Par Simon Jessop et Pesha Magid
RIYAD (Reuters) – La restauration des terres dégradées de la planète et la préservation des déserts nécessiteront au moins 2 600 milliards de dollars d’investissements d’ici la fin de la décennie, a déclaré à Reuters le responsable de l’ONU qui supervise les négociations mondiales sur cette question, quantifiant pour la première fois le coût.
Des sécheresses plus fréquentes et plus graves dues au changement climatique, combinées aux besoins alimentaires d’une population croissante, signifient que les sociétés courent un plus grand risque de bouleversements si des mesures ne sont pas prises, a déclaré Ibrahim Thiaw avant les pourparlers à Riyad cette semaine.
La réunion de deux semaines vise à renforcer la résilience mondiale à la sécheresse, notamment en renforçant les obligations juridiques des États, en définissant les prochaines étapes stratégiques et en garantissant le financement.
Une grande partie du milliard de dollars par jour nécessaire devra provenir du secteur privé, a déclaré Thiaw, secrétaire exécutif de la Convention des Nations Unies sur la lutte contre la désertification (UNCCD).
“La majeure partie des investissements dans la restauration des terres dans le monde provient de l’argent public. Et ce n’est pas vrai. Parce que le principal moteur de la dégradation des terres dans le monde est la production alimentaire… qui est entre les mains du secteur privé. “, a déclaré Thiaw, ajoutant qu’à l’heure actuelle, il ne fournit que 6% de l’argent nécessaire à la réhabilitation des terres endommagées.
“Comment se fait-il qu’une main dégrade la terre et que l’autre soit chargée de la restaurer et de la réparer ?”, a déclaré Thiaw, tout en reconnaissant la responsabilité des gouvernements d’établir et d’appliquer de bonnes politiques et réglementations en matière d’utilisation des terres.

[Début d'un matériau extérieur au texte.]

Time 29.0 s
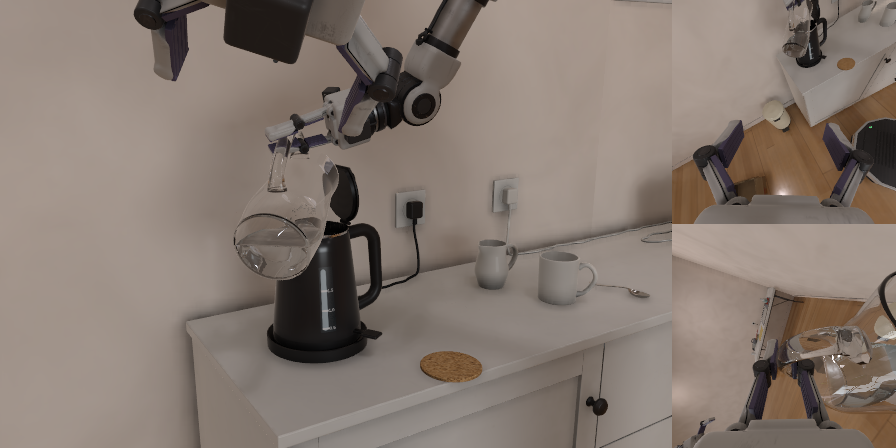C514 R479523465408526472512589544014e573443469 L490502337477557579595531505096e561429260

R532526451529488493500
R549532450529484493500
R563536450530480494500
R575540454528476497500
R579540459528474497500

Avec une population croissante qui signifie que le monde doit produire deux fois plus de nourriture sur la même superficie de terre, les investissements du secteur privé seraient essentiels, a-t-il déclaré.

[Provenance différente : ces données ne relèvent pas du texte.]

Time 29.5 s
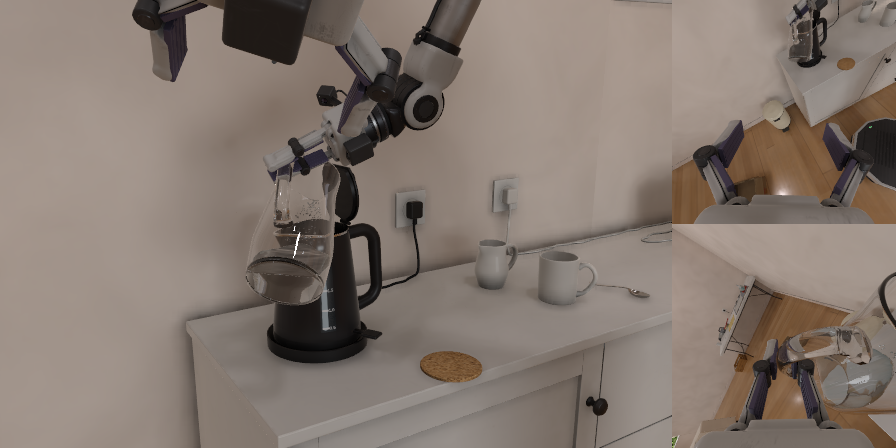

Les négociations en Arabie Saoudite font suite à des événements similaires de l’ONU en octobre sur la biodiversité et en novembre sur le changement climatique et les plastiques, où la finance – ou son absence – a joué un rôle central.
Pour atteindre 2 600 milliards de dollars – soit un niveau proche de la production économique annuelle de la France – le monde doit combler un écart annuel de 278 milliards de dollars, après seulement 66 milliards de dollars investis en 2022, selon l’ONU.
PROCESSUS LONG
Une étude soutenue par l’ONU et publiée dimanche indique que la dégradation des terres « mine la capacité de la Terre à soutenir l’humanité » et que l’incapacité d’y remédier « poserait des défis pour des générations ».
Des terres totalisant environ 15 millions de kilomètres carrés – plus grandes que l’Antarctique – sont déjà dégradées et s’agrandissent d’environ 1 million de kilomètres carrés chaque année, ajoute le communiqué.
Cependant, parvenir à un accord sur le renforcement des obligations juridiques des États sera l’un des accords les plus difficiles à conclure, a déclaré Thiaw, ajoutant que certains pays n’étaient “pas prêts à avoir un autre instrument juridiquement contraignant”, tandis que d’autres estimaient que c’était important.
Alors que les pays se sont déjà engagés à protéger environ 900 millions d’hectares de terres, ils doivent se fixer un objectif plus ambitieux de 1,5 milliard d’hectares et accélérer le rythme.
L’incapacité à s’entendre sur des mesures visant à restaurer les terres dégradées nuirait en fin de compte aux efforts parallèles menés par l’ONU pour freiner les émissions de gaz à effet de serre nuisibles au climat et protéger la biodiversité, a déclaré Thiaw, l’agriculture représentant 23 % des émissions de gaz à effet de serre, 80 % de la déforestation et 70 % des émissions de gaz à effet de serre. % d’utilisation d’eau douce.
“Les ressources dont nous parlons ne relèvent pas de la charité”, a déclaré Thiaw, ajoutant : “Il est donc important que nous considérions cela non pas comme un investissement pour les Africains pauvres, mais comme un investissement qui maintiendra l’équilibre mondial”.